Attracted by a weak yen, Chinese tourists splashed out the equivalent of $3.7 billion in the third quarter.
However, Transport Minister Yasushi Kaneko said it was a “significant achievement” that overall visitors numbers had topped 40 million people for the first time.
“While the number of Chinese tourists in December decreased, we attracted a sufficient number of people from many other countries and regions to offset that,” he said, adding that there had been a “steep” increase in tourists from Europe, the United States and Australia.
“We also hope and want to make sure that Chinese visitors will return to us as soon as possible.”

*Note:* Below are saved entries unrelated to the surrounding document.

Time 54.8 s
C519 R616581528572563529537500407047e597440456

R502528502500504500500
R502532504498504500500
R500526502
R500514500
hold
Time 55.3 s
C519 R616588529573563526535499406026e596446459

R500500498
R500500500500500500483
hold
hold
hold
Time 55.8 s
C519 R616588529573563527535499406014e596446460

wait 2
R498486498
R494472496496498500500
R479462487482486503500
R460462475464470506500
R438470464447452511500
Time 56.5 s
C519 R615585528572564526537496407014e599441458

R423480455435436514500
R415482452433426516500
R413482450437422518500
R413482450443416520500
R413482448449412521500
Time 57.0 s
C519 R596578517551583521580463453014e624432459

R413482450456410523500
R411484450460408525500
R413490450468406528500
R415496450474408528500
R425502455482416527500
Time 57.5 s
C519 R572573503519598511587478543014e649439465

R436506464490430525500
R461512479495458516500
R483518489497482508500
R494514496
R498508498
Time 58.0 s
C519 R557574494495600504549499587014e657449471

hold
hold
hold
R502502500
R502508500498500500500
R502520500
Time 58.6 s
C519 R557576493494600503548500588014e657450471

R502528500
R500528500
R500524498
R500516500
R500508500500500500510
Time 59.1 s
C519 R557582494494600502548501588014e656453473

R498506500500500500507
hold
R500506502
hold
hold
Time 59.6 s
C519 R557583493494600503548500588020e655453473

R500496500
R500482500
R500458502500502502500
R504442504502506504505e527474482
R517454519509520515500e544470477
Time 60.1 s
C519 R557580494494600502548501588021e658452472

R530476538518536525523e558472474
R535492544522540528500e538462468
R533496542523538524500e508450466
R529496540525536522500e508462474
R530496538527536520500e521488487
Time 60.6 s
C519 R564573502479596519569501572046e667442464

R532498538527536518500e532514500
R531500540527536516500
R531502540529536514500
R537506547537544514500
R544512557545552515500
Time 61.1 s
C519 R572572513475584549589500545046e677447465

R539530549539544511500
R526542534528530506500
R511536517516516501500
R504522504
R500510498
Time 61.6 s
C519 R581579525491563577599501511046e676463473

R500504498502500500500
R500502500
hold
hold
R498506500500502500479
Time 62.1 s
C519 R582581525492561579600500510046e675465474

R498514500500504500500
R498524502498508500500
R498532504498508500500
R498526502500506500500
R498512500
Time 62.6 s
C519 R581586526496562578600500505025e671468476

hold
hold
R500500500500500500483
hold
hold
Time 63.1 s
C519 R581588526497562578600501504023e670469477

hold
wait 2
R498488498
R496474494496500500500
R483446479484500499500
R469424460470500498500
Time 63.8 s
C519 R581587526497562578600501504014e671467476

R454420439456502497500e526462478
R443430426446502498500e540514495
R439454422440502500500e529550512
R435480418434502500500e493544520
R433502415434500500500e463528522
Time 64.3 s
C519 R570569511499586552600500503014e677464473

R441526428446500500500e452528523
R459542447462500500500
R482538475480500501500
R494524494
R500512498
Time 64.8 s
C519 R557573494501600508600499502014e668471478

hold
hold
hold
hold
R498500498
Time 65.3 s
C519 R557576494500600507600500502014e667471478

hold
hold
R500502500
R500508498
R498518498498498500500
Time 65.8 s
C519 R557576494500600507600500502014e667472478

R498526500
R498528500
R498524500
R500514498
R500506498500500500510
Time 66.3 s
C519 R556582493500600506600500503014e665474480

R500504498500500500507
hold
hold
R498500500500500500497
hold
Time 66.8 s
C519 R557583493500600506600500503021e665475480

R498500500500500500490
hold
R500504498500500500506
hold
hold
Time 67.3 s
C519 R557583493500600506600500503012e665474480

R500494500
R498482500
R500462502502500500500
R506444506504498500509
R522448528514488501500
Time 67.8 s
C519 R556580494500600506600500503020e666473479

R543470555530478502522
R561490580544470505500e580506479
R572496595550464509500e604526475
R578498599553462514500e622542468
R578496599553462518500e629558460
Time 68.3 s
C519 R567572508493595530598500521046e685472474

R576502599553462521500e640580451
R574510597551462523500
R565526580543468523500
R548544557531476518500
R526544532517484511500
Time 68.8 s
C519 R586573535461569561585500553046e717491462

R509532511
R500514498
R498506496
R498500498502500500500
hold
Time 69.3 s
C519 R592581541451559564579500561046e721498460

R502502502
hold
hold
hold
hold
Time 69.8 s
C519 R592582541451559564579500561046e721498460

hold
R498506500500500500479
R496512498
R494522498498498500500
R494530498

The overall increase is partly due to government policies to promote attractions from Mount Fuji’s majestic slopes to shrines and sushi bars in more far-flung parts of the archipelago.
The government has set an ambitious target of reaching 60 million tourists annually by 2030.

- Overtourism -

However Japan’s biggest travel agency JTB forecasted that overall tourist numbers this year would be “slightly lower” compared to 2025 due to a decrease in demand from China and Hong Kong.
Nevertheless tourism income was expected to increase due to rising prices of items such as lodging and strong spending among visitors.
It added that due to an uptick in repeat visitors to Japan, the places people want to visit are shifting from large cities to rural areas.
Authorities say they want to spread sightseers more evenly around the country, as complaints of overcrowding in hotspots like Kyoto grow.
As in other global tourist magnets like Venice in Italy, there has been growing pushback from residents in the ancient capital.
The tradition-steeped city, just a couple of hours from Tokyo on the bullet train, is famed for its kimono-clad geisha performers and increasingly crowded Buddhist temples.
Locals have complained of disrespectful tourists harassing the geisha in a frenzy for photos, as well as causing traffic congestion and littering.
Elsewhere, exasperated officials have taken steps to improve visitors, including introducing an entry fee and a daily cap on the number of hikers climbing Mount Fuji.
A barrier was briefly erected outside a convenience store in 2024 to stop people standing in the road to photograph a view of the snow-capped volcano that had gone viral.